So roll to each other across the ages and the continents echoes of the Persian and the Roman bards.

Of the beauty of his home he speaks always modestly; it may not compare with Praeneste, Tarentum, Baiae; its charm he is never weary of extolling. Nowhere, he says, is the air sweeter and more balmy, in summer temperate, warm in winter; but beyond all this it yielded calm, tranquillity, repose, making, as Wordsworth says, the very thought of country life a thought of refuge; and that was what, so long in populous city pent, he longed to find, and found. It was his home, where he could possess his soul, could be self-centred and serene. "This," says Ruskin, "is the true nature of Home; it is the Place of Peace."

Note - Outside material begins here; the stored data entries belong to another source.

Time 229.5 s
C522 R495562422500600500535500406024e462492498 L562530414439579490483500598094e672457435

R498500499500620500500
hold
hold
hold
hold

He loved the country, yet he was no hermit. When sickened of town life he could apostrophize the country in the beautiful lines which many a jaded Londoner has echoed (Sat. II, vi, 60); but after some months of its placid joys the active social side of him would re-assert itself: the welcoming friends of the great city, its brilliant talk, its rush of busy life, recovered their attractiveness, and for short intervals, in the healthy season of the year, he would return to Rome. There it is less easy to image him than in his rustic home. Nature, if spared by man, remains unaltered; the heights and recesses of the Digentian valley meet our eye to-day scarce changed in twenty centuries, but the busy, crowded Rome of Horace is now only a desolate excavation. We stand upon the "Rock of Triumph," the Capitoline Hill, looking down upon the Forum: it lies like a stonemason's yard: stumps of pillars, fragments of brick or marble, overthrown entablatures, pillars, altars, tangles of staircases and enclosures, interspersed with poppies, wild oats, trefoils, confuse and crowd it:

Cypress and ivy, weed and wallflower grow

Matted and massed together, hillocks heaped

On what were chambers; arch crushed, columns strown

In fragments; choked up vaults, where the owl peeped,

Deeming it midnight.

But patient, daily survey, educated by the restorations of a Lanciani, enables us to piece together these encumbering ruins, until with tolerable clearness we can follow Horace in his walk along the Via Sacra towards Caesar's gardens, and can fairly reconstruct the objects which must have met his view. Everywhere is haunted ground: there is the bronze wolf of the Capitol, "thunder-stricken nurse of Rome," and the Tarpeian rock, from which "the Traitor's leap cured all ambition." There is the mythical gulf of Curtius, and the Mamertine prison where the Catiline conspirators were strangled, with its vault into which Jugurtha, after gracing the triumph of Marius, was hurled to die. Maiden-hair fern grows profusely in the crevices of Juturna's well, hard by the spring where the great twin brethren gave their horses drink after the battle of the Lake Regillus. Half covered with a mass of green acanthus is the base of Vesta's Temple, adjoining the atrium of the Virgins' house surrounded with their portrait statues: their names are engraved on each pedestal, but one is carefully erased, its original having, it is supposed, violated her vestal vow. We pause upon the spot where Caesar's body was burned, and beside the rostra whence Cicero thundered, and Antony spoke his "Friends, Romans, countrymen"; return finally to the Capitoline Museum, nucleus and centre of the ancient mistress of the world, to gaze upon gods, senators, emperors, shining still in undiminished majesty; on the Antinous, the Amazon, the Juno, the Dying Gladiator, and the Grecian masterpiece of Praxiteles.